The band letter is indicative, the criteria are real

OET reports a band letter (A to E) and a 0–500 numeric score for Writing, the same as the other sub-tests. The exact arithmetic that turns six criterion marks into that band is OET's own and is not published. That means any tool — ours included — that shows you a band letter is giving you an indicative band, calibrated against the public rubric, not a reconstruction of OET's internal scaling.

What this means in practice: do not chase the band letter. Chase the criteria. The band is downstream of six independent judgements, and the only way to move it is to find the one or two criteria that are leaking marks and fix those. A candidate stuck at Band C who discovers their Purpose and Conciseness scores are dragging two strong-Language letters down can lift a whole band by changing where the purpose sentence sits and cutting the red herrings — without touching their grammar at all.

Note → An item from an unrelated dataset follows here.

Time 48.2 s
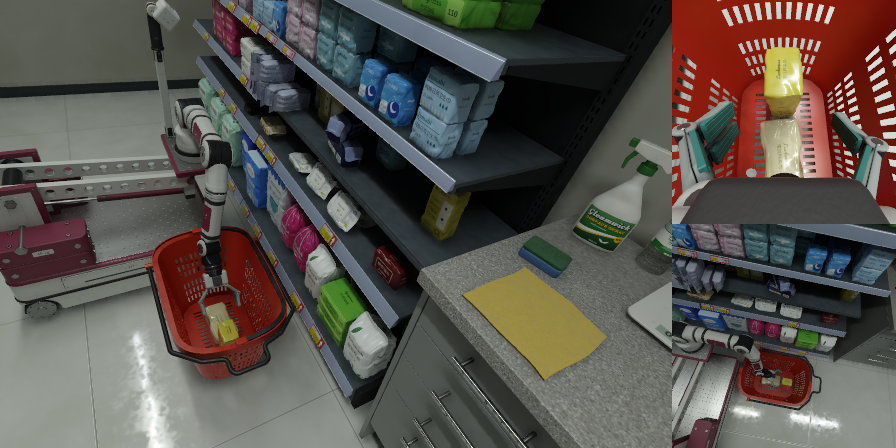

The three places candidates quietly lose a band

Across the OET Writing letters we score, the same three leaks come up again and again:

1. The purpose is buried. The single most common avoidable loss. The clinical content is there, the grammar is fine, but the first sentence describes the patient instead of stating why the letter was sent. Purpose is only 0–3, but on a sub-test where every criterion counts, losing two of those three points pulls the whole score down. Fix: purpose in sentence one, history in sentence two.

2. Length is treated as the enemy — or the goal. Candidates either pad to hit an imagined word count (importing red herrings that hurt Conciseness & Clarity) or slash so hard they omit content the reader needs (hurting Content). Neither is what the rubric rewards. Fix: write what the purpose requires, summarise the case notes hard, and let the length be whatever relevance demands.

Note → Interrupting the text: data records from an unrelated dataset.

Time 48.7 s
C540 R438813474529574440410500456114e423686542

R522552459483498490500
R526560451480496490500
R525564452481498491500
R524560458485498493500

3. The letter ignores its reader. A discharge letter written as if to a specialist, or a specialist referral written as if to the patient, loses on Genre & Style and often on Content too (wrong details for the wrong reader). Fix: read the task instructions to identify the recipient before you start, and pitch register, explanation, and detail to that person.

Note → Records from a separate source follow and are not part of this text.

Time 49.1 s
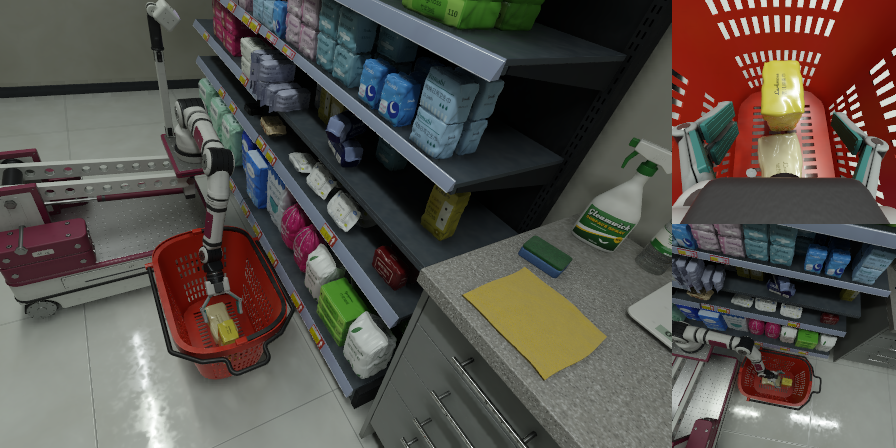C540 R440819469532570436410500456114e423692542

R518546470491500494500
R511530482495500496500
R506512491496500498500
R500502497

How to use the rubric in practice

The rubric is a diagnostic tool, not just a grading sheet. The most effective Writing preparation we see is criterion-by-criterion: write a letter, get a per-criterion breakdown, find the lowest criterion, and do the next letter targeting that one specific thing. Two letters later you check whether that criterion moved, then attack the next-lowest. This is far faster than re-writing whole letters hoping the overall "feel" improves.

That per-criterion loop is exactly what the OET Live Writing scorer is built for: every letter you submit comes back marked on all six criteria, with inline annotations showing the phrases that earned or cost marks, and band-5 and band-7 model answers for the same task so you can see what the next band up looks like concretely. Pair that with the four referral patterns and you have both halves of the skill — the structure that pre-loads Organisation and Genre, and the per-attempt calibration that tells you which criterion to fix next.

The candidates who lift their Writing band fastest are not the ones who write the most letters. They are the ones who know which of the six criteria is costing them marks on each letter — and write the next one to fix it.